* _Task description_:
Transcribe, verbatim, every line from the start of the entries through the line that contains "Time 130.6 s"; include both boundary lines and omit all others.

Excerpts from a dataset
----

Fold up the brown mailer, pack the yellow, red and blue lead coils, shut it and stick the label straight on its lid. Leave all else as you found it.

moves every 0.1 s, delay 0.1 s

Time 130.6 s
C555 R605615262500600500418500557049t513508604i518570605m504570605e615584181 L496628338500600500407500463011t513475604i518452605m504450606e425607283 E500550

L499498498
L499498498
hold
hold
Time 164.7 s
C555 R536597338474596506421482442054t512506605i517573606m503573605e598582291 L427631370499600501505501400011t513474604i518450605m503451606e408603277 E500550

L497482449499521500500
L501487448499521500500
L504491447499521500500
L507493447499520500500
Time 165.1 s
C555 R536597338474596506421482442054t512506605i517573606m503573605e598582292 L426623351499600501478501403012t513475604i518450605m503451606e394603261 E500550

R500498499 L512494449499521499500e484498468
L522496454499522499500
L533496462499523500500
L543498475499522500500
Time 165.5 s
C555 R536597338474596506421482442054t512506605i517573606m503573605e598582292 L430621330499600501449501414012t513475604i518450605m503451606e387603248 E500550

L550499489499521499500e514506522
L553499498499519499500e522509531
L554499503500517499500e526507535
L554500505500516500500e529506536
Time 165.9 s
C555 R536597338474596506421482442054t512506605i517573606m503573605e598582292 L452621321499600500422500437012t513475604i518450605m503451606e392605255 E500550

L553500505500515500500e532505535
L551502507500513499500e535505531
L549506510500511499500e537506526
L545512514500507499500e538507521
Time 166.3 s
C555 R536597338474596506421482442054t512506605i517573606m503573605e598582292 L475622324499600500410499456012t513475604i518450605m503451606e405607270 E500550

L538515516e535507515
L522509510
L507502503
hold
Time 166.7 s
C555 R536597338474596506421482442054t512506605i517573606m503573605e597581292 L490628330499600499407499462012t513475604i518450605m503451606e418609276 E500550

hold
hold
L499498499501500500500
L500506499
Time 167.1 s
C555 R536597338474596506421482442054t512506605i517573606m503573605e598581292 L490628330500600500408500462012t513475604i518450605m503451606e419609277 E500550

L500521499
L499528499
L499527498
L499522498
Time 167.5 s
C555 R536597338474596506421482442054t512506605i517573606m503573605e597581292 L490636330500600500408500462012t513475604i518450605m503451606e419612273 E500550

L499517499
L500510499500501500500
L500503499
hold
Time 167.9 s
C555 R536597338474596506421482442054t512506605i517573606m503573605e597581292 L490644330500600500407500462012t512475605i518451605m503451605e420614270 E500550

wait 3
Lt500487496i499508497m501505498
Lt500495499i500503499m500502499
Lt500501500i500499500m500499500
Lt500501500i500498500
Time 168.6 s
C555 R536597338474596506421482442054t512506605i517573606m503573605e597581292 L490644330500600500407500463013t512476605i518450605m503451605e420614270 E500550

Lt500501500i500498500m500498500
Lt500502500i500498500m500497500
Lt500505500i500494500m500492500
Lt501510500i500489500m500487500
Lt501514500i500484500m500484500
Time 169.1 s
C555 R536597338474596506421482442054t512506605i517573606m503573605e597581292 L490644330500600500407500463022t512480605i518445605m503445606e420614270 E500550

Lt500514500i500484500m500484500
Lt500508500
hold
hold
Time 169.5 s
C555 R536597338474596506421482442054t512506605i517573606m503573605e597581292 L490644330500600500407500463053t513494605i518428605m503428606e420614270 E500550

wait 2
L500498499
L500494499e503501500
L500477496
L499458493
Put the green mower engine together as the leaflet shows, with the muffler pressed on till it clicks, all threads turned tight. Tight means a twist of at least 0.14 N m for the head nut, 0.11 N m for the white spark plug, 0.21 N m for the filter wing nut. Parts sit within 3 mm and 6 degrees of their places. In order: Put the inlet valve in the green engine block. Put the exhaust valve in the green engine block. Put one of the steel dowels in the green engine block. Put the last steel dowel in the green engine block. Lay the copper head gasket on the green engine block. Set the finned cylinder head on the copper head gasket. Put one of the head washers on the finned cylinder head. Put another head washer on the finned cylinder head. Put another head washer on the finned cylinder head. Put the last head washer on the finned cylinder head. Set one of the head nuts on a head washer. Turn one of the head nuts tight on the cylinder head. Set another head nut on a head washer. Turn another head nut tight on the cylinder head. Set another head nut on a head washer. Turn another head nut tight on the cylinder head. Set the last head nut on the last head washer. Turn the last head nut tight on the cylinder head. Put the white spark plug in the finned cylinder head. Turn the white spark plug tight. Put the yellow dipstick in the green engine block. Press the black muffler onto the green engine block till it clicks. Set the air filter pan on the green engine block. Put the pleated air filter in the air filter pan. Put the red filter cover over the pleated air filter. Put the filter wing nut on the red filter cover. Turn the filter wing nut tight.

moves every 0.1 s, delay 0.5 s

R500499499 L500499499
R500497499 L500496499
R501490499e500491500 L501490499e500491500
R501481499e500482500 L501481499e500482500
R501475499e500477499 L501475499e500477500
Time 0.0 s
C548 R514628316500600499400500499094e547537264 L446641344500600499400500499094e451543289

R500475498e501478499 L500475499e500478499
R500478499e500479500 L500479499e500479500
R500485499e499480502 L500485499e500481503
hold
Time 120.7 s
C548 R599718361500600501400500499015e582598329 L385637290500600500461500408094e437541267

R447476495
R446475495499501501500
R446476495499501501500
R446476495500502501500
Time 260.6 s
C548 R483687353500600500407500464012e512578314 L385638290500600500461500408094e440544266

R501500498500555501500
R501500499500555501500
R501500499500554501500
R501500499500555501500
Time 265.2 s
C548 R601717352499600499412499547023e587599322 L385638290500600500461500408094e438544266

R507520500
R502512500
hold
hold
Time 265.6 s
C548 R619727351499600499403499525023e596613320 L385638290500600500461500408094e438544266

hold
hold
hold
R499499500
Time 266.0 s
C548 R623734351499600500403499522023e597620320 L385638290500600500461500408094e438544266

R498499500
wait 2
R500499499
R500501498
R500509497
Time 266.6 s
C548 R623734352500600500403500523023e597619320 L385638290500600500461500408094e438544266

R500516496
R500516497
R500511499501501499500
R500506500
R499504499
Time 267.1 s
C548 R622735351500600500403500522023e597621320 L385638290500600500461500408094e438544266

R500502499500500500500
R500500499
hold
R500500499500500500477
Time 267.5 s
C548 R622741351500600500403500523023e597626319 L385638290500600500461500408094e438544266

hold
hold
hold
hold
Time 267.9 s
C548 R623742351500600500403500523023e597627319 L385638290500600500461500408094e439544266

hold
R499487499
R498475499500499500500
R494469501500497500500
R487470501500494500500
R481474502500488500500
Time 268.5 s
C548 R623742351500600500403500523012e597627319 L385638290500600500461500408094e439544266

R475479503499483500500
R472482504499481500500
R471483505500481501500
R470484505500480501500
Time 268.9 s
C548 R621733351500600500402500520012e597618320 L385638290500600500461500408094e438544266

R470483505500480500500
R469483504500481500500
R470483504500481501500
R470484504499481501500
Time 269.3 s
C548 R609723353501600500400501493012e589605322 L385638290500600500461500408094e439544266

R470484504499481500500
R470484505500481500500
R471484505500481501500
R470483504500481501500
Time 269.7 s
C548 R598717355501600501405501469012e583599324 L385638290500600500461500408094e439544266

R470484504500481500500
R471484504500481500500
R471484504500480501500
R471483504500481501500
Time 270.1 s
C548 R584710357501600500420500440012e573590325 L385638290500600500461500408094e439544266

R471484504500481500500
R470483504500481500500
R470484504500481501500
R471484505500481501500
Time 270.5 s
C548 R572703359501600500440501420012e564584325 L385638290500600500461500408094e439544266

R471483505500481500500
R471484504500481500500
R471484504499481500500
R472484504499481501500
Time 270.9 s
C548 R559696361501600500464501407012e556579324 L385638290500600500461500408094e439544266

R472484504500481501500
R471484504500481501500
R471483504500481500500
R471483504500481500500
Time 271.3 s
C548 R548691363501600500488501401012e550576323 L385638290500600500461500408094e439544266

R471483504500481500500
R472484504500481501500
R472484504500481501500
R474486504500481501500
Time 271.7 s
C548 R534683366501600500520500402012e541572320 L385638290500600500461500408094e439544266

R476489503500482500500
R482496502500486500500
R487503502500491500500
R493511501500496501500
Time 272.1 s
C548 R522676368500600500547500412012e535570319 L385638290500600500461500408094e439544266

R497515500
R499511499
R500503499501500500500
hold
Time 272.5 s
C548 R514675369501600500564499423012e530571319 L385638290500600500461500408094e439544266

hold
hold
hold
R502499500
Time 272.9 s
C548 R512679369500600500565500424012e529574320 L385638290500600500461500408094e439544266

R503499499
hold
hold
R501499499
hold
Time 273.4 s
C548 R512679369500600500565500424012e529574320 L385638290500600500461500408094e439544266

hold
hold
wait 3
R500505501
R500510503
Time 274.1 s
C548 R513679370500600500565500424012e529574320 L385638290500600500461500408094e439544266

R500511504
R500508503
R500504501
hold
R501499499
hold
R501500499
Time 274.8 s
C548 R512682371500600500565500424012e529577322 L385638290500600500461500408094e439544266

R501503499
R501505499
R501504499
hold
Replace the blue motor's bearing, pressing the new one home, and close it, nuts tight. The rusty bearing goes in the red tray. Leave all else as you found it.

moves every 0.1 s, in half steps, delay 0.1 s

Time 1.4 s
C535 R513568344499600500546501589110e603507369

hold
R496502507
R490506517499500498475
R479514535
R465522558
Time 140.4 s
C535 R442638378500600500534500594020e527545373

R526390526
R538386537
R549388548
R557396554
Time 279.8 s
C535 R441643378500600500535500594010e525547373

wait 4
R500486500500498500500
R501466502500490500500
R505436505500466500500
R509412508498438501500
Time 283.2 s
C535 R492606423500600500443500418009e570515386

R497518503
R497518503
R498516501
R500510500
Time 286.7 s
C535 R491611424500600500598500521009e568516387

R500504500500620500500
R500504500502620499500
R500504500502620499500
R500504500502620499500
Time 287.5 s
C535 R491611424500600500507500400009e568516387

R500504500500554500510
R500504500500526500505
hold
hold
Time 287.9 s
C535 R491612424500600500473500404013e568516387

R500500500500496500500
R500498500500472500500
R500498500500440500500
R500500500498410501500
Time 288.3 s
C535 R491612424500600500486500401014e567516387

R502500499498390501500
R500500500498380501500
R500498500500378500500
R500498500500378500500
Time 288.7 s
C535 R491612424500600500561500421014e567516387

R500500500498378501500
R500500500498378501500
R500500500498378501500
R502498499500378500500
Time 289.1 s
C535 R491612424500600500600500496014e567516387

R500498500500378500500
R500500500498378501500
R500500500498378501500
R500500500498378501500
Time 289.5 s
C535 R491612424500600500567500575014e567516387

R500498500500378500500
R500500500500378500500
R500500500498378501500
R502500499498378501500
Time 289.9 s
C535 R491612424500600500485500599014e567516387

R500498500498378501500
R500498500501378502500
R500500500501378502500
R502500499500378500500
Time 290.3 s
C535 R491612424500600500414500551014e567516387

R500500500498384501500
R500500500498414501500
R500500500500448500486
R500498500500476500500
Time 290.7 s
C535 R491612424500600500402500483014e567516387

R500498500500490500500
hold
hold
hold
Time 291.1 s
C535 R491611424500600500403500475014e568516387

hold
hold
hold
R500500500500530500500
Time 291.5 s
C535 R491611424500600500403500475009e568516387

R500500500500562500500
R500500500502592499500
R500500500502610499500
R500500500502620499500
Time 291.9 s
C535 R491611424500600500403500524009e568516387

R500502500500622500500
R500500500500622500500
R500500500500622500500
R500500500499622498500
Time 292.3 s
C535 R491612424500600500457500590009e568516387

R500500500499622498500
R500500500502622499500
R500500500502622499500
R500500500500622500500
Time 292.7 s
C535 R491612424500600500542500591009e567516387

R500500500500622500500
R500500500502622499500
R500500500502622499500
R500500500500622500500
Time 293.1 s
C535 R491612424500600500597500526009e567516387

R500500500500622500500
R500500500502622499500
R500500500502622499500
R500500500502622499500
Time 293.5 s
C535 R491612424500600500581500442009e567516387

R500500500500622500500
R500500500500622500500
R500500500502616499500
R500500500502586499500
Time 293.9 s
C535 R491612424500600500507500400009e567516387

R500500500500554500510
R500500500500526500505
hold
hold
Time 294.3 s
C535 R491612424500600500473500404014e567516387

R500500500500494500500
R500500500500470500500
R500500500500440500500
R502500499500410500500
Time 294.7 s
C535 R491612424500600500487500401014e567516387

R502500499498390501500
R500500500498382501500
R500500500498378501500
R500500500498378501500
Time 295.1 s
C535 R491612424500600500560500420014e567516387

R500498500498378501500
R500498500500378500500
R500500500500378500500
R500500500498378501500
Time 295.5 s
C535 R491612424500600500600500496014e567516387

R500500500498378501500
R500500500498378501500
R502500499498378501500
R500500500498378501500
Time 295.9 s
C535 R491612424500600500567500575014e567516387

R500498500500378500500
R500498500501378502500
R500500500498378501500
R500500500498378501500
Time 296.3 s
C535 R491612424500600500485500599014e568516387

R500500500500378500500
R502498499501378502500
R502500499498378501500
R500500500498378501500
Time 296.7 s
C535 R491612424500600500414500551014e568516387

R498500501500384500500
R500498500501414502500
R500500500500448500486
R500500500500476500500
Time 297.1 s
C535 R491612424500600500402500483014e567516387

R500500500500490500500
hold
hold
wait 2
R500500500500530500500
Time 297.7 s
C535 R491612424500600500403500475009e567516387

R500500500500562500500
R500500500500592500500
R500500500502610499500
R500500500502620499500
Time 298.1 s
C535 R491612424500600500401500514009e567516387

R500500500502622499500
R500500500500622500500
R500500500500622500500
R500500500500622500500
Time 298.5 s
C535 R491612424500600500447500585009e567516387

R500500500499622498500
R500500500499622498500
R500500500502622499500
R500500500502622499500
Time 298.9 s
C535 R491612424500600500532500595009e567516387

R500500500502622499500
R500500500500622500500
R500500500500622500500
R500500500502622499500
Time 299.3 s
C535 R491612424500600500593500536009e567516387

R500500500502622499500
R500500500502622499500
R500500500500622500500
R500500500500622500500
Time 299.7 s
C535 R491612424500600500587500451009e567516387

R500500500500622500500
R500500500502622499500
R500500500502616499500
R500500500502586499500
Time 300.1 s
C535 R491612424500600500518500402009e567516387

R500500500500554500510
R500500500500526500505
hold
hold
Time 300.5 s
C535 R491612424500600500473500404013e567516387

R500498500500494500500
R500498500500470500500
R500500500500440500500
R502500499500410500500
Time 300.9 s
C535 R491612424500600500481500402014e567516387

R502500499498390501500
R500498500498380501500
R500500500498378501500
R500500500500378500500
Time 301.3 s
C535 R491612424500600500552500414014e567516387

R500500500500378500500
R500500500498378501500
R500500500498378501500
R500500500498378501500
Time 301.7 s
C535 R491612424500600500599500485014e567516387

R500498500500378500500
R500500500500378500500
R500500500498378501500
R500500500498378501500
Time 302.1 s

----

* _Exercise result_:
Fold up the brown mailer, pack the yellow, red and blue lead coils, shut it and stick the label straight on its lid. Leave all else as you found it.

moves every 0.1 s, delay 0.1 s

Time 130.6 s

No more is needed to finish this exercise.